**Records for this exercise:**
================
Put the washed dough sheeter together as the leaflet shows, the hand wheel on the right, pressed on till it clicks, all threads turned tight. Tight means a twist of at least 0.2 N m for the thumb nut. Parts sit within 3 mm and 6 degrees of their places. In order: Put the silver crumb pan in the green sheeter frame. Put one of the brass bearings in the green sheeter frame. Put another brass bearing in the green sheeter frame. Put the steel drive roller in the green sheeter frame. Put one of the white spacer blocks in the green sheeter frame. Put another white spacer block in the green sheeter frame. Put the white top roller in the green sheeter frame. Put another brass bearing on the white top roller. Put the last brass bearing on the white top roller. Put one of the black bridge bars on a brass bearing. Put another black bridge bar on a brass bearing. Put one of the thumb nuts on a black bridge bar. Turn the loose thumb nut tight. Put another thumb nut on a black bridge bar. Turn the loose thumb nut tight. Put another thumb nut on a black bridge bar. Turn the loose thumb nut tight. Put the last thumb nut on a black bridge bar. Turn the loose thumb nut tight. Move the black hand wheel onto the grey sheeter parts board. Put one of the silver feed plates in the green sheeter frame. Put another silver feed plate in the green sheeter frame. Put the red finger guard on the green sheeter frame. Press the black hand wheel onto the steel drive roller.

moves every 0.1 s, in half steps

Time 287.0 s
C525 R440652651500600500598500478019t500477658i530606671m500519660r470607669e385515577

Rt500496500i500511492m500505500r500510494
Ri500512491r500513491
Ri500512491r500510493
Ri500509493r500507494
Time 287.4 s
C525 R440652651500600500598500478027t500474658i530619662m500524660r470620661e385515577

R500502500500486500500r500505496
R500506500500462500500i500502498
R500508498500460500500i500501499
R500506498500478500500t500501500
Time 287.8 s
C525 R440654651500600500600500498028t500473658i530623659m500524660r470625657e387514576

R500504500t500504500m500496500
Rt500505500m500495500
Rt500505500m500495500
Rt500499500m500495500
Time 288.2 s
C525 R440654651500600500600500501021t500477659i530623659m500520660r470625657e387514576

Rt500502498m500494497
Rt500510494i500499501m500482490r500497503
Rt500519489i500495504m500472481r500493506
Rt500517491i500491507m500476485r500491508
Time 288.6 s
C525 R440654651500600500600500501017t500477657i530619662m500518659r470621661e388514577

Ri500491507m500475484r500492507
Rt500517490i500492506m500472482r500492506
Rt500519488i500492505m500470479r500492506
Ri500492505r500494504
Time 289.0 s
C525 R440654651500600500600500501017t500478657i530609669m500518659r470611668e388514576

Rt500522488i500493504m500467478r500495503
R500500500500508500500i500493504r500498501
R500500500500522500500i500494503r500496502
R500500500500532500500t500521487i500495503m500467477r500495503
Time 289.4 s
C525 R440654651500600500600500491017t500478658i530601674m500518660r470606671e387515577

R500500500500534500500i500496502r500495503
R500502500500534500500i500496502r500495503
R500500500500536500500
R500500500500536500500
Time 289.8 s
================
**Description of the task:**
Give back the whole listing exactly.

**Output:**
Put the washed dough sheeter together as the leaflet shows, the hand wheel on the right, pressed on till it clicks, all threads turned tight. Tight means a twist of at least 0.2 N m for the thumb nut. Parts sit within 3 mm and 6 degrees of their places. In order: Put the silver crumb pan in the green sheeter frame. Put one of the brass bearings in the green sheeter frame. Put another brass bearing in the green sheeter frame. Put the steel drive roller in the green sheeter frame. Put one of the white spacer blocks in the green sheeter frame. Put another white spacer block in the green sheeter frame. Put the white top roller in the green sheeter frame. Put another brass bearing on the white top roller. Put the last brass bearing on the white top roller. Put one of the black bridge bars on a brass bearing. Put another black bridge bar on a brass bearing. Put one of the thumb nuts on a black bridge bar. Turn the loose thumb nut tight. Put another thumb nut on a black bridge bar. Turn the loose thumb nut tight. Put another thumb nut on a black bridge bar. Turn the loose thumb nut tight. Put the last thumb nut on a black bridge bar. Turn the loose thumb nut tight. Move the black hand wheel onto the grey sheeter parts board. Put one of the silver feed plates in the green sheeter frame. Put another silver feed plate in the green sheeter frame. Put the red finger guard on the green sheeter frame. Press the black hand wheel onto the steel drive roller.

moves every 0.1 s, in half steps

Time 287.0 s
C525 R440652651500600500598500478019t500477658i530606671m500519660r470607669e385515577

Rt500496500i500511492m500505500r500510494
Ri500512491r500513491
Ri500512491r500510493
Ri500509493r500507494
Time 287.4 s
C525 R440652651500600500598500478027t500474658i530619662m500524660r470620661e385515577

R500502500500486500500r500505496
R500506500500462500500i500502498
R500508498500460500500i500501499
R500506498500478500500t500501500
Time 287.8 s
C525 R440654651500600500600500498028t500473658i530623659m500524660r470625657e387514576

R500504500t500504500m500496500
Rt500505500m500495500
Rt500505500m500495500
Rt500499500m500495500
Time 288.2 s
C525 R440654651500600500600500501021t500477659i530623659m500520660r470625657e387514576

Rt500502498m500494497
Rt500510494i500499501m500482490r500497503
Rt500519489i500495504m500472481r500493506
Rt500517491i500491507m500476485r500491508
Time 288.6 s
C525 R440654651500600500600500501017t500477657i530619662m500518659r470621661e388514577

Ri500491507m500475484r500492507
Rt500517490i500492506m500472482r500492506
Rt500519488i500492505m500470479r500492506
Ri500492505r500494504
Time 289.0 s
C525 R440654651500600500600500501017t500478657i530609669m500518659r470611668e388514576

Rt500522488i500493504m500467478r500495503
R500500500500508500500i500493504r500498501
R500500500500522500500i500494503r500496502
R500500500500532500500t500521487i500495503m500467477r500495503
Time 289.4 s
C525 R440654651500600500600500491017t500478658i530601674m500518660r470606671e387515577

R500500500500534500500i500496502r500495503
R500502500500534500500i500496502r500495503
R500500500500536500500
R500500500500536500500
Time 289.8 s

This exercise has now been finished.